Another opera called "Totila in Roma", based on the same libretto, was written by Francesco Gasparini and first performed at the Teatro Santa Cecilia in Palermo.

==Roles==
The singing roles in the opera are: Belisario (tenor), Cinna (tenor), Clelia (soprano), Desbo (alto), Floro (soprano), first Isaurian (soprano), second Isaurian (alto), Lepidus (soprano), Marzia (soprano), Publicola (alto), Servio (bass), Theodatus (bass), Totila (soprano), Vitige (mezzo-soprano).

==Plot==
The action is set in the Gothic Wars and is based on the conflict between king Totila of the Ostrogoths and the Byzantine general Belisarius. In reality Totila sacked Rome twice, in 546 and again in 550 but the libretto is not specific about whether the action is meant to take place in either of these two events or in an amalgam of them.

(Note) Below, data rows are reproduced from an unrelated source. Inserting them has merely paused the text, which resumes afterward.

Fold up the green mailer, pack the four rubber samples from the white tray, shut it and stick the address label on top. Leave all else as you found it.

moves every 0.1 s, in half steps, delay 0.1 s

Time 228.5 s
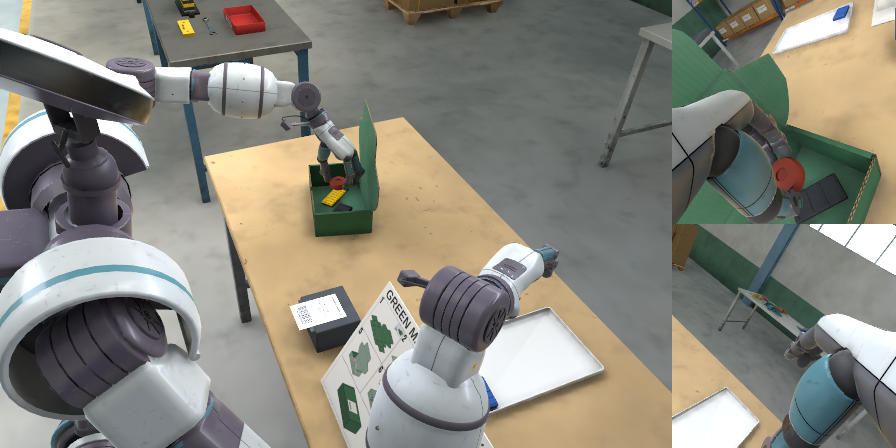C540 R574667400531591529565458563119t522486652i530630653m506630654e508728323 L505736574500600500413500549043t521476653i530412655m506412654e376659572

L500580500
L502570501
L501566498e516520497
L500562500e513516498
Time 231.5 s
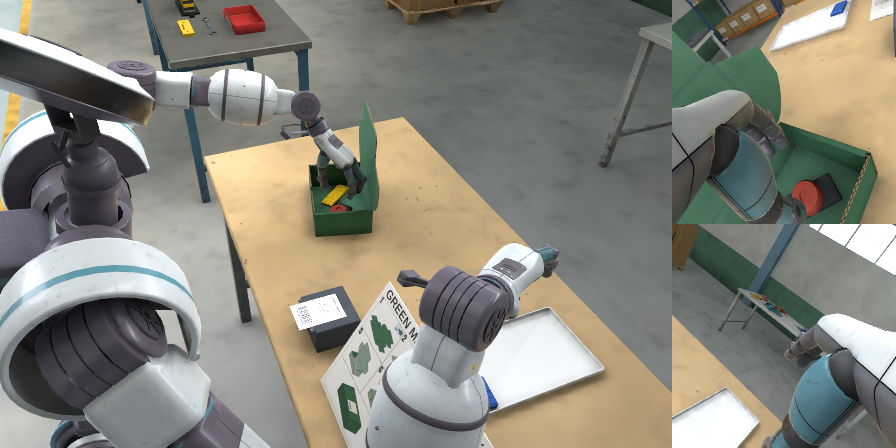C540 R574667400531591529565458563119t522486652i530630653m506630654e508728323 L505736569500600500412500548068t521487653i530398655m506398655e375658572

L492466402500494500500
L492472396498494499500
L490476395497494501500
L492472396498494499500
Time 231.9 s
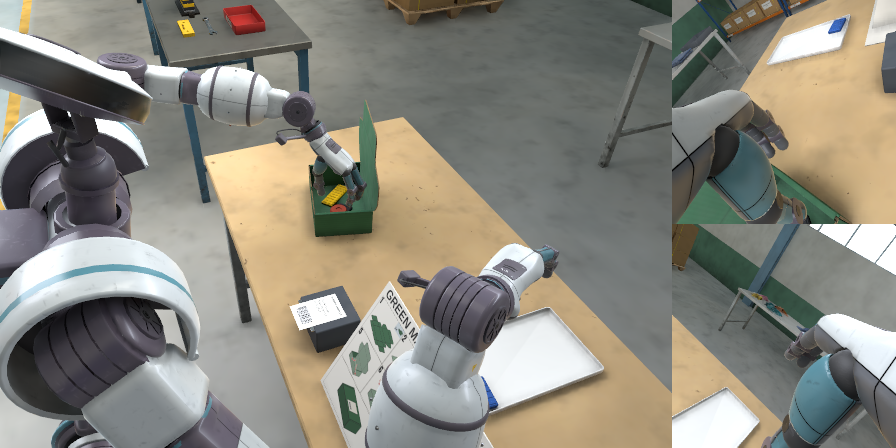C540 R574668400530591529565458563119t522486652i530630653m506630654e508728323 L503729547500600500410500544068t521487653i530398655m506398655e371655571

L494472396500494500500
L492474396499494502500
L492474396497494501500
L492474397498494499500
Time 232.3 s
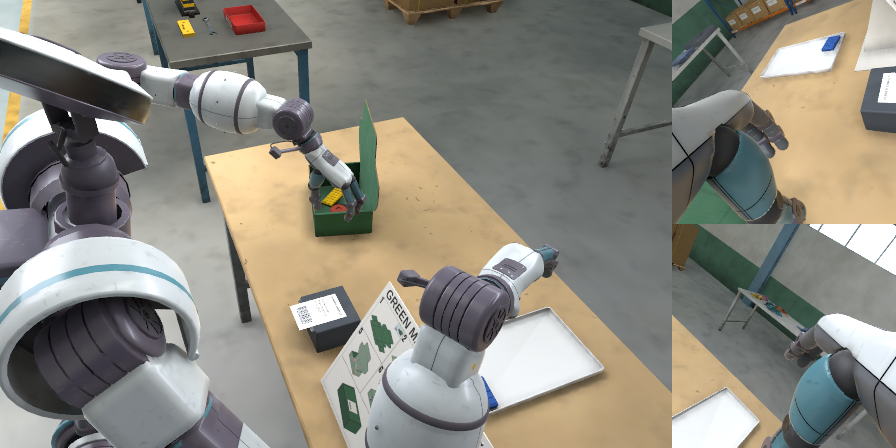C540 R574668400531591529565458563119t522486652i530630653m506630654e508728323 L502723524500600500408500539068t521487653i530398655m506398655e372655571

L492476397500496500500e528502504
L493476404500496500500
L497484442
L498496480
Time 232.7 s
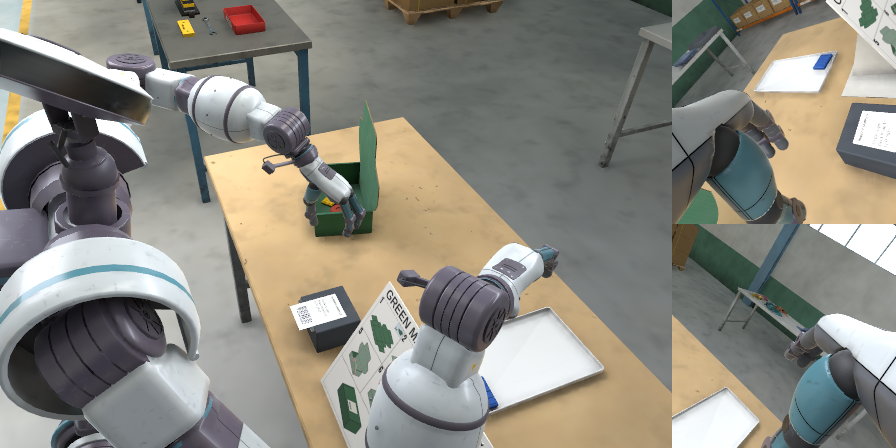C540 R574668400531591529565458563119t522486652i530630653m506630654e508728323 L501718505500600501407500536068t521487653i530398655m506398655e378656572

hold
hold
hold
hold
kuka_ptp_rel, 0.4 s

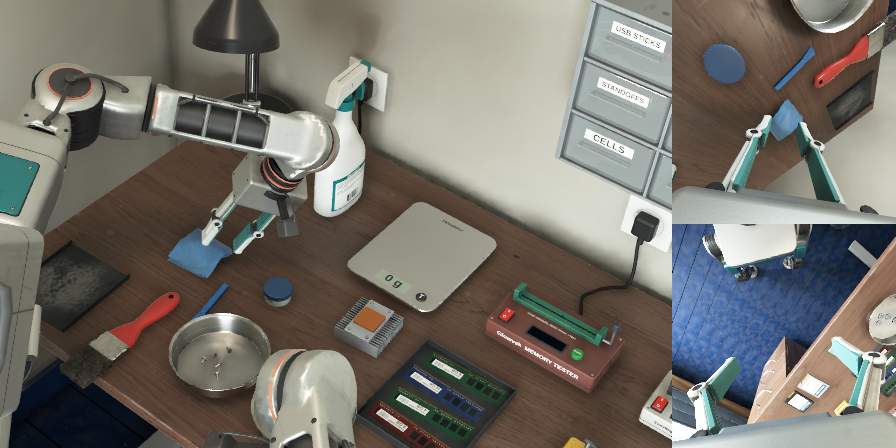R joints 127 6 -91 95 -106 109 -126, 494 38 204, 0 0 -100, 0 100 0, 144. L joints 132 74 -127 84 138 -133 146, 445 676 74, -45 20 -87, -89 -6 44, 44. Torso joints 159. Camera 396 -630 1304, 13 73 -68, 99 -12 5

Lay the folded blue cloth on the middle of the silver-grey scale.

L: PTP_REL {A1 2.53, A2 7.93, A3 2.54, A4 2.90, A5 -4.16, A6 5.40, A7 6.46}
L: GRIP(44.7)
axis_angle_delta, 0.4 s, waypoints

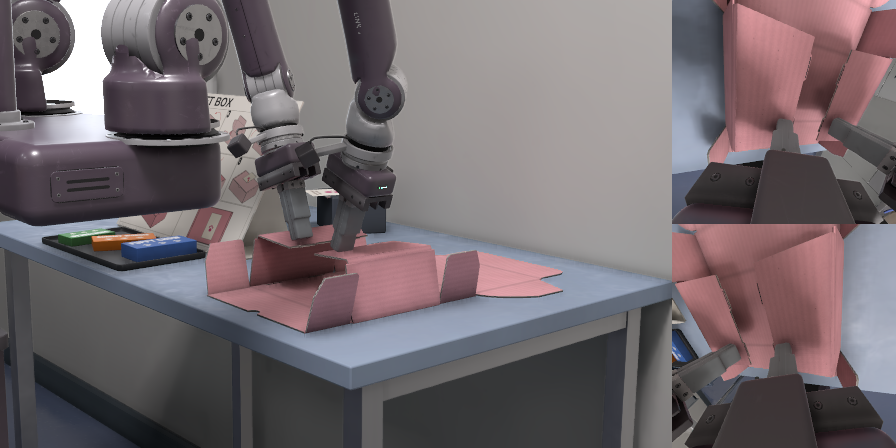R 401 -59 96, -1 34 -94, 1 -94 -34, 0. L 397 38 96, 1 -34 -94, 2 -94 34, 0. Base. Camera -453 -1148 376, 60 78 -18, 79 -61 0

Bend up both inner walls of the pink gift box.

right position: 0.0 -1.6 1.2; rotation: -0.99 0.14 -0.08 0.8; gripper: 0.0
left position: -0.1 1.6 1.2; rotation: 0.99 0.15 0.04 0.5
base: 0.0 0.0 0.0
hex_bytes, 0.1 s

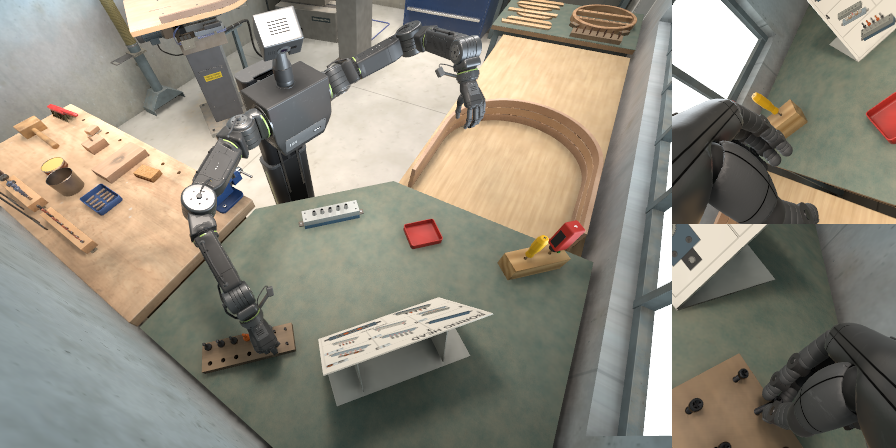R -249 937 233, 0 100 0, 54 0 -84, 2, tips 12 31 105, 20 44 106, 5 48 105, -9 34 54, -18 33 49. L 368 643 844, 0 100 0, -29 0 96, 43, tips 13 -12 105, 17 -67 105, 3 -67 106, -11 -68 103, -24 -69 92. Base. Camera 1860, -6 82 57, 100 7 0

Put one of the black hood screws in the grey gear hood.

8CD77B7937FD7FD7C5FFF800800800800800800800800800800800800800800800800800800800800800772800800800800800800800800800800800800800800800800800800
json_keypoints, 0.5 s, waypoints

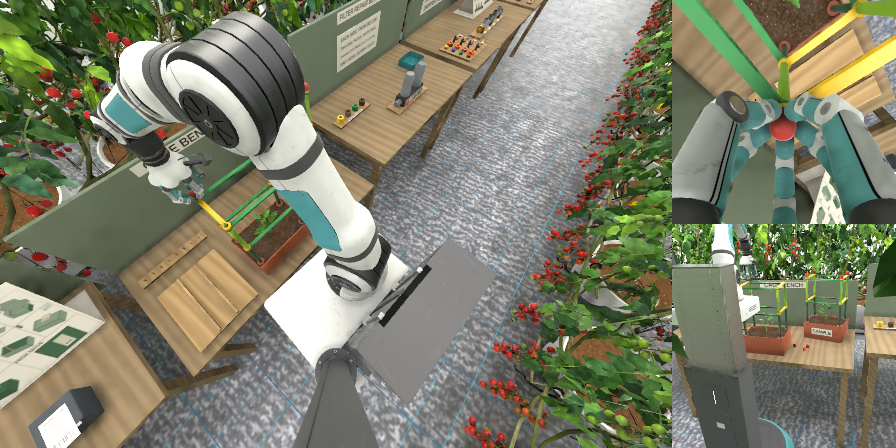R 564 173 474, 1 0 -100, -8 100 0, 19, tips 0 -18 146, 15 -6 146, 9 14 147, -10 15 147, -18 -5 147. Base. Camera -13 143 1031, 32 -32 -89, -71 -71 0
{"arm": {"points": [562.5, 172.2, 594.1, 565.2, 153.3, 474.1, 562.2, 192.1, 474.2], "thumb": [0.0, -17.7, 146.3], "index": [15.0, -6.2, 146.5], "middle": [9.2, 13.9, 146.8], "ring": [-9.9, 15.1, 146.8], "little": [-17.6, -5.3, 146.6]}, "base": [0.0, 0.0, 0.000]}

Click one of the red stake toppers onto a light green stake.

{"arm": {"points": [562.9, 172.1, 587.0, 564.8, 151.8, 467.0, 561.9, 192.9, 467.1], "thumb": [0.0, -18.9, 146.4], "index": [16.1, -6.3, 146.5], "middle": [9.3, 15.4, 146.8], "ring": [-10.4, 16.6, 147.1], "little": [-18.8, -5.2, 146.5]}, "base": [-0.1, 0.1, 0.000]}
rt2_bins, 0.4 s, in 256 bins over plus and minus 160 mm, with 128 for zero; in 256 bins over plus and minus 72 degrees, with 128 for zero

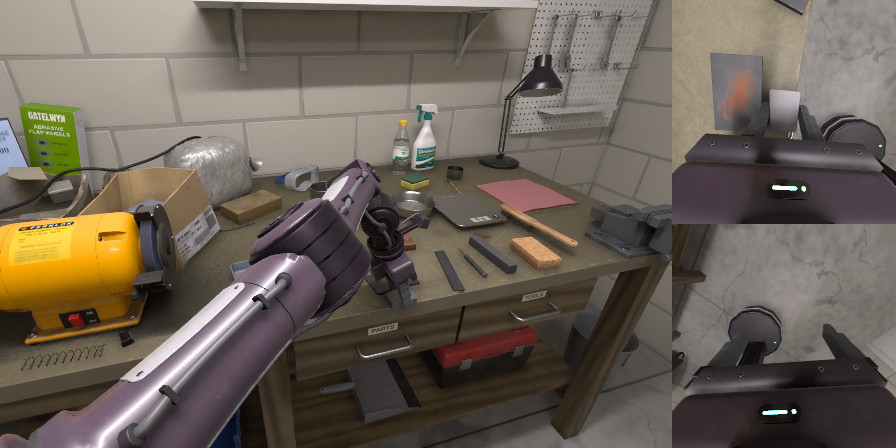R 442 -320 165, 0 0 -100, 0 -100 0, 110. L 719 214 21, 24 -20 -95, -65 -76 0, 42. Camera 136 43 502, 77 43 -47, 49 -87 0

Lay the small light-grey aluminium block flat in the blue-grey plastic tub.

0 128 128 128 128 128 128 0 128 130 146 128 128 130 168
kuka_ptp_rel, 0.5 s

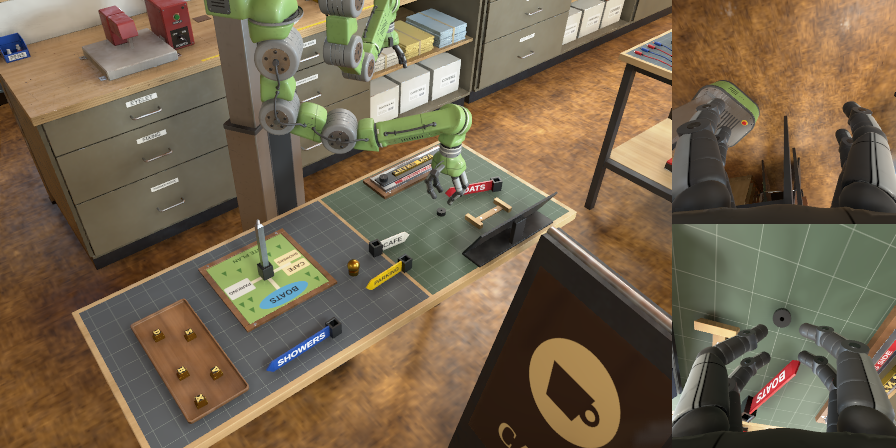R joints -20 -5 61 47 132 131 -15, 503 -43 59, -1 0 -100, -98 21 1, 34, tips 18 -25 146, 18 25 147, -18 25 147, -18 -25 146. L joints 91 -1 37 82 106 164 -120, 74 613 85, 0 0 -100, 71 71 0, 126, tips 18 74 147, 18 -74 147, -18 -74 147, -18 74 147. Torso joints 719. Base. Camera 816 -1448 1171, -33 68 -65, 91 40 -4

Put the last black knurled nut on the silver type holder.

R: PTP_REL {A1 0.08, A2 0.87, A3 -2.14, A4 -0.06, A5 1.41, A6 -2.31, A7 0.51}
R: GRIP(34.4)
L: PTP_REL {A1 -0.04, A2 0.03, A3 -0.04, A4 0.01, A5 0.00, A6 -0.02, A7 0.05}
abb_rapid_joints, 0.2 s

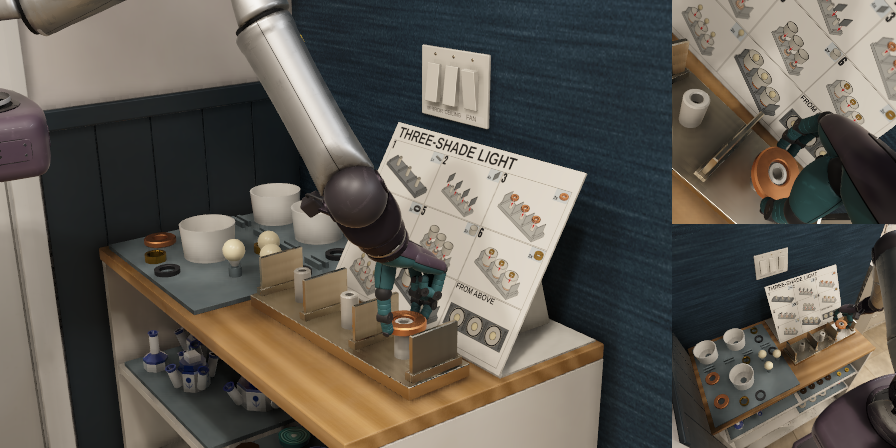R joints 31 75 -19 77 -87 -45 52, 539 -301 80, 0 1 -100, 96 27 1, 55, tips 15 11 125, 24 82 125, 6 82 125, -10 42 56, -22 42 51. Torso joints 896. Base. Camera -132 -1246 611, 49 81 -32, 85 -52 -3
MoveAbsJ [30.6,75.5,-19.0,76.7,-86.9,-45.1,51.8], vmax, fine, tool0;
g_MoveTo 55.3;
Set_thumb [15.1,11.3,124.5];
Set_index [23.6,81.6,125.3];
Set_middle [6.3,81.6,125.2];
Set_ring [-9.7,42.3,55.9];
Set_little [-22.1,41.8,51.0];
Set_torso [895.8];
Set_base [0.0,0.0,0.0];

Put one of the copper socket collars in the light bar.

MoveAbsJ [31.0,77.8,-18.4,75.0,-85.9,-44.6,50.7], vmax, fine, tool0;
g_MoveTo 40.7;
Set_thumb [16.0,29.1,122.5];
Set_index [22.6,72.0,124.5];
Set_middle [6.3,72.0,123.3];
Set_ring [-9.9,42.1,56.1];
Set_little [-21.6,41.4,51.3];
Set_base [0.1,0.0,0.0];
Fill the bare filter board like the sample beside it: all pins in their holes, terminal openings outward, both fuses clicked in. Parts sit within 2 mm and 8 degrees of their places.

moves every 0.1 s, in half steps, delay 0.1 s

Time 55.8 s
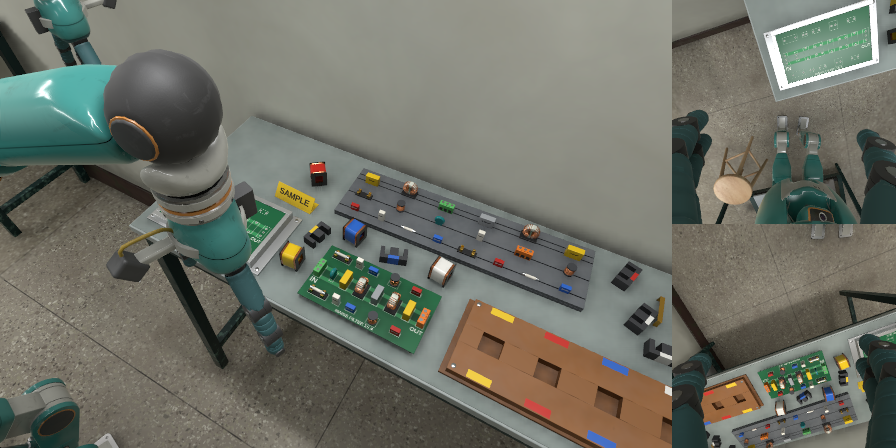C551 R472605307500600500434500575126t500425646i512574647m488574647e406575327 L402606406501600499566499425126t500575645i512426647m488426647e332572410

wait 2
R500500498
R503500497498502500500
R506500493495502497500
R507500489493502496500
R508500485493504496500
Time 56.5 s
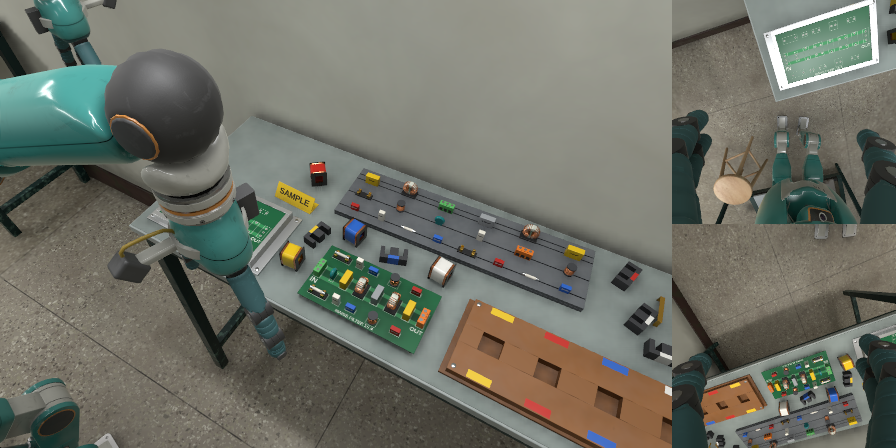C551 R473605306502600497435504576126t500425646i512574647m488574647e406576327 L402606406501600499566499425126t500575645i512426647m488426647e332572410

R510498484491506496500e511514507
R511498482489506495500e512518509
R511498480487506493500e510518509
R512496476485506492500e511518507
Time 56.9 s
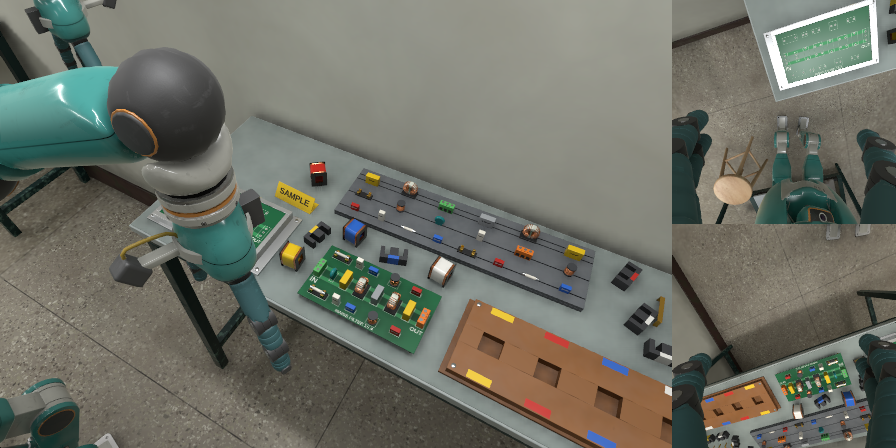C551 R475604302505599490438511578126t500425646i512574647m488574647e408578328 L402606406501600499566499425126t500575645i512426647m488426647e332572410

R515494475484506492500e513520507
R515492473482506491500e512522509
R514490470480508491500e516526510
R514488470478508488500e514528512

In the first act, set in Rome under siege, Clelia, wife of the consul Publicola, plans to resist Vitige and shows that she is willing to kill her sleeping child to prevent him falling into the hands of the invaders and then to commit suicide. There is then a scene in which the Goths put Rome to the torch. Marzia throws herself from a window and falls into the arms of Totila, who falls in love with her and has her father senator Servius arrested. A comic interlude follows in which the servant Desbo mistakenly informs Publicola that Clelia is dead; he then loses his mind and rails against poor Desbo, who tries to defend herself. Clelia, meanwhile, has decided to offer herself to Vitige in return for her freedom, but he is moved to spare her. The first act ends with spectacular stage effects as a trumpet sounds, a giant elephant opens, and Belisario, Lepido and Cinna come out.

The second act opens with a scene of Publicola's melancholy and madness. Another scene depicts Marzia boarding Totila's ship. The woman makes fun of Totila but when he tries to kiss her, she rejects him. Totila, furious, then has Marzia bound to a ship's mast. Belisario and Lepido arrive and battle with Totila as a storm rages. Totila's ship sinks and Marzia is rescued by Lepidus. Clelia, disguised as a soldier, challenges Vitige to a duel but he recognizes her and declares his love; she rejects him again. Belisario imprisons Vitige and frees Servius, while Totila is believed to be dead.

In the third act Totila, in disguise, orders Vitige to kill Belisario but he refuses, moved by the general's magnanimity. Publicola and Desbo appear in another comic interlude: in his delusion Publicola mistakes Desbo for Narciso and tries to seduce him. Desbo escapes, pursued by Publicola who, armed with a bow, wounds Totila. Belisarius arrives but, instead of killing Totila, helps him. Clelia and Publicola reunite, while Belisario and Lepido declare themselves willing to renounce their love for Marzia, if Totila will become a vassal of Giustiniano.

==Music==
Legrenzi's writing for the opera has several noteworthy points, including the expression of jealousy through the juxtaposition of a constant bass overlapping with a slower-moving vocal line, and the use of trumpet arias as well as vocal imitations of them to reflect the military setting of the action. He also managed to include elements of comedy within an opera seria.

Legrenzi's music depicts the four leading roles as distinctive types. Belisarius embodies generosity and magnanimity and his arias are heroic in character while Totila, his opposite, is prone to violence. The delineation of the female lead roles is similarly clear. Clelia's conduct is unwaveringly moral; in contrast Marzia makes fun of Totila and mocks her own destiny, but eventually surrenders to both.